Recently, at the 8th China Health Information Processing Conference (CHIP 2022), Yiming Technology achieved an outstanding third-place finish in the evaluation competition titled “Extracting Diagnosis and Treatment Decision Trees from Medical Texts.” This marks another breakthrough for Yiming Technology in the field of medical artificial intelligence, following its first-place achievement in the Chinese Medical Named Entity Recognition (CMeEE) task of the Chinese Biomedical Language Understanding Evaluation (CBLUE 2.0) benchmark. The 8th China Health Information Processing Conference (CHIP 2022), organized by the Professional Committee on Medical Health and Bioinformatics Processing of the Chinese Information Processing Society and hosted by Harbin Institute of Technology (Shenzhen), is one of the most significant academic conferences in the field of health information processing in China. Yiming Technology’s consecutive top-tier performances in medical AI evaluations fully demonstrate its profound data accumulation and robust research capabilities as a big data and artificial intelligence technology company specializing in the healthcare sector.
Yiming Technology’s participation in the task of “Extracting Diagnostic and Treatment Decision Trees from Medical Texts” addresses a core challenge in developing intelligent healthcare systems, such as clinical decision support systems and medical education platforms. Traditionally, constructing diagnostic and treatment decision trees relies on manual efforts by medical experts, which is time-consuming, labor-intensive, and requires extensive domain knowledge. Therefore, exploring automated methods to extract diagnostic and treatment decisions from knowledge sources—such as clinical practice guidelines and medical textbooks—is highly significant. This task not only requires models to identify core entities and relationships within texts but also to integrate this information into a coherent decision-making workflow. It poses substantial demands on algorithmic performance and solution architecture, while offering considerable practical application value. In this evaluation, Yiming Technology leveraged its proprietary 1M-MedBert medical AI semantic model. Senior Algorithm Engineer Wu Zihong proposed a novel entity and entity-relation extraction architecture tailored for generating decision trees from medical texts, significantly improving the accuracy of triplet extraction and logical reasoning between triplets.

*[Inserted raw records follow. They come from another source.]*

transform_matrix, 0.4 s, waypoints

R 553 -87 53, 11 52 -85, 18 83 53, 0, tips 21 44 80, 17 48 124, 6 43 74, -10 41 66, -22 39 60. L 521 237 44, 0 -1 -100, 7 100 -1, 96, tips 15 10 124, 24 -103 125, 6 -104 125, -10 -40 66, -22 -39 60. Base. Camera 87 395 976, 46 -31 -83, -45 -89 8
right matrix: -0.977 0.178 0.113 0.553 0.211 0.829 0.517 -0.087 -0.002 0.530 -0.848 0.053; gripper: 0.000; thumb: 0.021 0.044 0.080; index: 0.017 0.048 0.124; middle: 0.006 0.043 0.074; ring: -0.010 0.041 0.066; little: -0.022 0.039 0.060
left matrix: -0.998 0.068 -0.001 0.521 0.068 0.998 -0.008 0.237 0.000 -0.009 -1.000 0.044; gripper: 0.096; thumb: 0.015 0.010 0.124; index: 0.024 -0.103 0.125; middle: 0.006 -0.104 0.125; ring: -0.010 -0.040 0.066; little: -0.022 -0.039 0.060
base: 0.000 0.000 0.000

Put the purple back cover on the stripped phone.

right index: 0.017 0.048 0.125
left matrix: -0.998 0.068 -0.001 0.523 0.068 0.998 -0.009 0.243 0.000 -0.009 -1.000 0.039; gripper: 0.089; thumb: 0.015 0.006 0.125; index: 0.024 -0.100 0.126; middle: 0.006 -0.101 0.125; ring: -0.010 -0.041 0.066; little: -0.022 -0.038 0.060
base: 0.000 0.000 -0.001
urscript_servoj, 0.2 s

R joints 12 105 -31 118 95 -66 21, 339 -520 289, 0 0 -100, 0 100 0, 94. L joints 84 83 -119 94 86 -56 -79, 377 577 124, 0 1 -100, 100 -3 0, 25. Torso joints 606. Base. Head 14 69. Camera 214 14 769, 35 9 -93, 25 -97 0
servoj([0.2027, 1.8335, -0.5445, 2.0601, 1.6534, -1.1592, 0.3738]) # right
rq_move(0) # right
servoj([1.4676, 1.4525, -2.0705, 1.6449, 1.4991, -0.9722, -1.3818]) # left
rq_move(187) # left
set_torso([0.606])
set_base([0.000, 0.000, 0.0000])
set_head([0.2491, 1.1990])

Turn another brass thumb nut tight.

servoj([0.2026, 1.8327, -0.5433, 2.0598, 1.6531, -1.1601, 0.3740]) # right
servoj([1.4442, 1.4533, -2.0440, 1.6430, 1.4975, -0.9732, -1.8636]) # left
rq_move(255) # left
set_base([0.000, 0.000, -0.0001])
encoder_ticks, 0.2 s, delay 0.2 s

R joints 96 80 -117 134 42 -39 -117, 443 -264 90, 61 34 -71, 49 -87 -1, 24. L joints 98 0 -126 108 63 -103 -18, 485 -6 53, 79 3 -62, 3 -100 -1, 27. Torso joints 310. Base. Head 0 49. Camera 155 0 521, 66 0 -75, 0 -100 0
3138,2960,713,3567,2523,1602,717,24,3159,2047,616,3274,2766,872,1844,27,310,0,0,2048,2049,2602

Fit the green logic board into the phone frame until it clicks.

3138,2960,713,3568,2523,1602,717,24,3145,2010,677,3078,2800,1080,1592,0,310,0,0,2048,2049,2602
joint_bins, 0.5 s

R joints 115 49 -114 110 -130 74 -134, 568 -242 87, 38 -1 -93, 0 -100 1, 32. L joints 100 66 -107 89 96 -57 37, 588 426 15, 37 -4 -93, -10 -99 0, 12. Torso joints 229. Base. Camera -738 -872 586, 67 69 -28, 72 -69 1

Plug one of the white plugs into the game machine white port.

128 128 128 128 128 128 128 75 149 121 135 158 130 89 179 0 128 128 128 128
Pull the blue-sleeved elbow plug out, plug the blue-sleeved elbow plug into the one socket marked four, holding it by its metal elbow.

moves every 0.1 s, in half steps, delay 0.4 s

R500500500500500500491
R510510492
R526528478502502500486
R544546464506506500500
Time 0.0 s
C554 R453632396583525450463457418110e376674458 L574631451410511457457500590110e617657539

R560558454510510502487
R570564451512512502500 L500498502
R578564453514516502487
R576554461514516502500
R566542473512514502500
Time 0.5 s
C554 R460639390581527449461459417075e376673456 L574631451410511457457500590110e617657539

As a medical big data technology company, Yiming Technology possesses extensive capabilities in medical data acquisition and governance. The company specializes in medical data governance services. In terms of data acquisition, the Yiming Data Acquisition System replaces traditional manual entry, seamlessly integrating with all hospital systems to achieve fully automated data capture without human intervention. Regarding data parsing, the Yiming Intelligent Data Processing System enables data structuring and complex computations. By leveraging technologies such as data pipelines, rule engines, and natural language understanding, it assists healthcare institutions in the structured processing, analysis, and mining of electronic medical record (EMR)-related clinical documents, achieving accuracy levels that rank among the industry’s best. Meanwhile, Yiming Technology continues to invest in artificial intelligence R&D, having independently developed the 1M-MedBert medical AI semantic model. This model supports various medical natural language processing tasks, including medical text entity extraction, relation extraction, and text classification. Built upon 1M-MedBert, Yiming Technology has developed multiple algorithm models for practical applications, such as adverse event extraction from medical texts and surgical instrument extraction from operative records, thereby providing richer technical solutions for data processing in the medical field.
As a benchmark company in China’s medical big data sector, Yiming Technology has served hundreds of hospitals, institutions, and research groups across the country. Its continuous investment and technological breakthroughs in medical artificial intelligence will expand the scope of its services, deliver higher-dimensional and higher-quality data governance capabilities, and better serve its clients.